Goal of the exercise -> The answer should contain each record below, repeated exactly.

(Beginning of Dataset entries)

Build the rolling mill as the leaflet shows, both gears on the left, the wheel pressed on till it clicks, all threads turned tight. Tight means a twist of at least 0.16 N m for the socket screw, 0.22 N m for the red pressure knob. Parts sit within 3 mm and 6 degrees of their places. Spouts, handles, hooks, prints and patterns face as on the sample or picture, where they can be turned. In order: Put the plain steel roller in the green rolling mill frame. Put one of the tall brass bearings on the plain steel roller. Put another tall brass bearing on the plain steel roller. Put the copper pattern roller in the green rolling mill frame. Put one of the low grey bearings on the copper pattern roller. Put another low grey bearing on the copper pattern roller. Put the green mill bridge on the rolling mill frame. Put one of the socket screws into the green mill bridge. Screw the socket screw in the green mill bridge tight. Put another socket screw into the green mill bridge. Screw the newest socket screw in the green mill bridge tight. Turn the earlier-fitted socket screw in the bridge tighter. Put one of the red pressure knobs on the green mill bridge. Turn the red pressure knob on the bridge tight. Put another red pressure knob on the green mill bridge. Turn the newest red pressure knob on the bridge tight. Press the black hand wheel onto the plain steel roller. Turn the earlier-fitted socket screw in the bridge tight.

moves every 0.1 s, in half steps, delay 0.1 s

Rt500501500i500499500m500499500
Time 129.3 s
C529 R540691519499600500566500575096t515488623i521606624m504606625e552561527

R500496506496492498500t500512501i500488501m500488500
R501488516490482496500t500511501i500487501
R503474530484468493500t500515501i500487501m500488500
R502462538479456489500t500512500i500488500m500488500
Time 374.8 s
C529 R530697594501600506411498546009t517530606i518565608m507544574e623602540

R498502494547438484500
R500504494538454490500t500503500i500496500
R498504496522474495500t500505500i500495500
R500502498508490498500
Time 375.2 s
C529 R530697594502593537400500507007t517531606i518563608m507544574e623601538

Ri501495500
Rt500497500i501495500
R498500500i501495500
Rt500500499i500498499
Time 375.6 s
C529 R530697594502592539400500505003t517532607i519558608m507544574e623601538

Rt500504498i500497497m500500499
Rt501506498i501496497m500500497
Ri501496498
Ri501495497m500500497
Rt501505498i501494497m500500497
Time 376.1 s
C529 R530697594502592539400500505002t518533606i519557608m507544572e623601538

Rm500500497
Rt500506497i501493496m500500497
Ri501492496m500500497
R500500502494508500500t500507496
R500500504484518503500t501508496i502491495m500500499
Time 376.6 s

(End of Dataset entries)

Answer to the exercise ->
Build the rolling mill as the leaflet shows, both gears on the left, the wheel pressed on till it clicks, all threads turned tight. Tight means a twist of at least 0.16 N m for the socket screw, 0.22 N m for the red pressure knob. Parts sit within 3 mm and 6 degrees of their places. Spouts, handles, hooks, prints and patterns face as on the sample or picture, where they can be turned. In order: Put the plain steel roller in the green rolling mill frame. Put one of the tall brass bearings on the plain steel roller. Put another tall brass bearing on the plain steel roller. Put the copper pattern roller in the green rolling mill frame. Put one of the low grey bearings on the copper pattern roller. Put another low grey bearing on the copper pattern roller. Put the green mill bridge on the rolling mill frame. Put one of the socket screws into the green mill bridge. Screw the socket screw in the green mill bridge tight. Put another socket screw into the green mill bridge. Screw the newest socket screw in the green mill bridge tight. Turn the earlier-fitted socket screw in the bridge tighter. Put one of the red pressure knobs on the green mill bridge. Turn the red pressure knob on the bridge tight. Put another red pressure knob on the green mill bridge. Turn the newest red pressure knob on the bridge tight. Press the black hand wheel onto the plain steel roller. Turn the earlier-fitted socket screw in the bridge tight.

moves every 0.1 s, in half steps, delay 0.1 s

Rt500501500i500499500m500499500
Time 129.3 s
C529 R540691519499600500566500575096t515488623i521606624m504606625e552561527

R500496506496492498500t500512501i500488501m500488500
R501488516490482496500t500511501i500487501
R503474530484468493500t500515501i500487501m500488500
R502462538479456489500t500512500i500488500m500488500
Time 374.8 s
C529 R530697594501600506411498546009t517530606i518565608m507544574e623602540

R498502494547438484500
R500504494538454490500t500503500i500496500
R498504496522474495500t500505500i500495500
R500502498508490498500
Time 375.2 s
C529 R530697594502593537400500507007t517531606i518563608m507544574e623601538

Ri501495500
Rt500497500i501495500
R498500500i501495500
Rt500500499i500498499
Time 375.6 s
C529 R530697594502592539400500505003t517532607i519558608m507544574e623601538

Rt500504498i500497497m500500499
Rt501506498i501496497m500500497
Ri501496498
Ri501495497m500500497
Rt501505498i501494497m500500497
Time 376.1 s
C529 R530697594502592539400500505002t518533606i519557608m507544572e623601538

Rm500500497
Rt500506497i501493496m500500497
Ri501492496m500500497
R500500502494508500500t500507496
R500500504484518503500t501508496i502491495m500500499
Time 376.6 s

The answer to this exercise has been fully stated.